Quarters do not have to be a driving mechanism in a 2-wheel mission. Target uploads can occur more often than once per quarter. The practical limits are driven by the effort required to define the pixels to be collected after each upload and how often the project can negotiate contact times between the spacecraft and the Deep Space Network. The more complex the target procedures, the more cost they will accrue in engineering and services.

What are the limitations on using really big apertures to do modestly wide field imaging with the current flight software?
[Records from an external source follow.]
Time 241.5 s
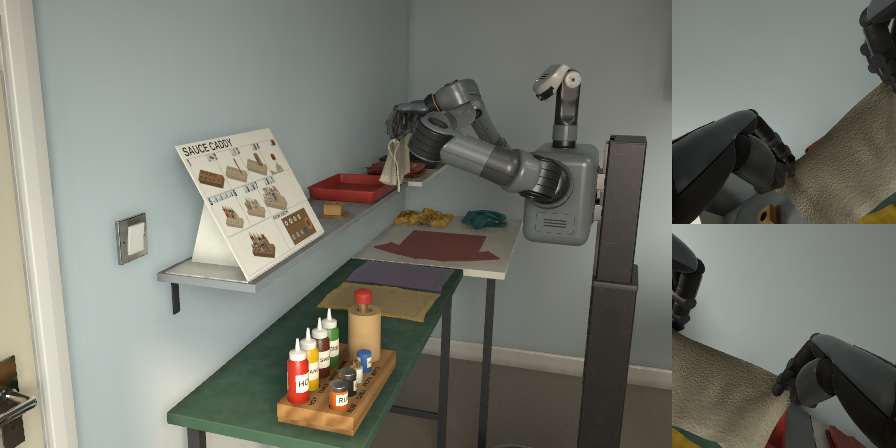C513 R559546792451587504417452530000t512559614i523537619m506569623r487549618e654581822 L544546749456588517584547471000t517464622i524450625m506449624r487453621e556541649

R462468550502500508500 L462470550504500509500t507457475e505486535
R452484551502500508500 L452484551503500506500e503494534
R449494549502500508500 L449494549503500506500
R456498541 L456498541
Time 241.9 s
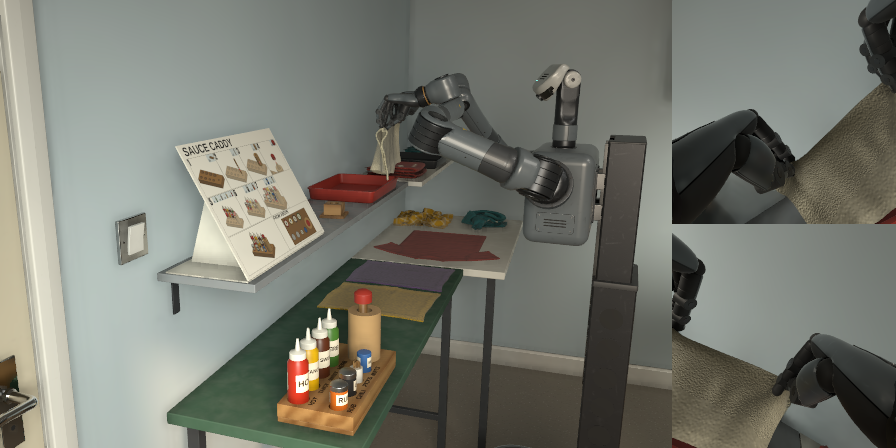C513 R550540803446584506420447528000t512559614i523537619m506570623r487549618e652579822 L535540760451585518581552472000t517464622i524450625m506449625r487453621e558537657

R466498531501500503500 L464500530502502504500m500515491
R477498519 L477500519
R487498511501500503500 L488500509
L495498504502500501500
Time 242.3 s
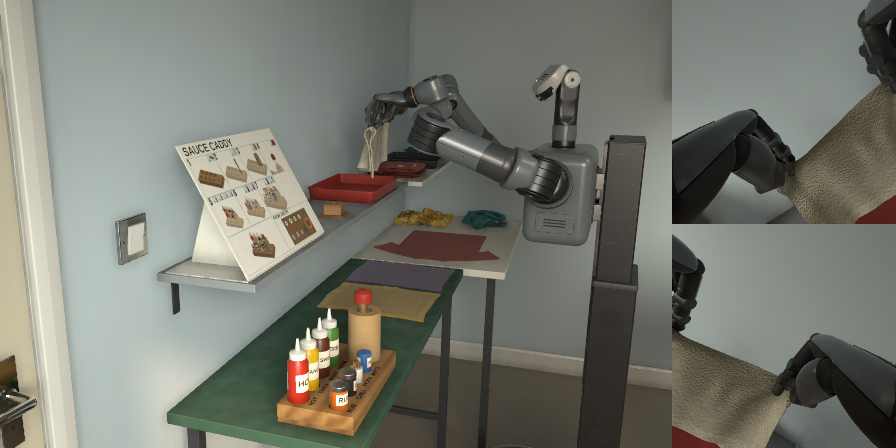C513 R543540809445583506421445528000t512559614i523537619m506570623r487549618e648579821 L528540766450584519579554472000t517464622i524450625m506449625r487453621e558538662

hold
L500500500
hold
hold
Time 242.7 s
The fundamental pixel limit is a 5.44 Megapix total (170,000*32), There is a maximum of 1,024 aperture definitions (shapes), and a maximum of 32,767 (2^15) pixels in any given aperture. There is no problem tiling a single CCD channel with these large apertures. You could collect approximately 1 full module (4 x 1,100 x 1,024 pixels = 4.5 Megapix). The data download rate is determined by how many pixels you are using and whether compression is on or not. One of our questions for Ball is to tell us the transfer rate as a function of pixels.
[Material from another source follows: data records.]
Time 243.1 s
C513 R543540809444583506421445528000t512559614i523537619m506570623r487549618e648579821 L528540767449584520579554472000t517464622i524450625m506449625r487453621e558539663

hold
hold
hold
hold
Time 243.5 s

Is there a possibility of significantly increasing the number of pixels download by implementing improved compression?

Compression was nominally done for cadence data during the prime mission, but not for FFIs. It is doubtful that cadence data compression efficiency will increase in a 2-wheel mission. Compression of FFI data may be feasible, but may require a Flight Software Update. The impact of such a change is currently unknown. However, more pixels may be downloaded through more frequent downlinks from the spacecraft at the price of reduced observing efficiency.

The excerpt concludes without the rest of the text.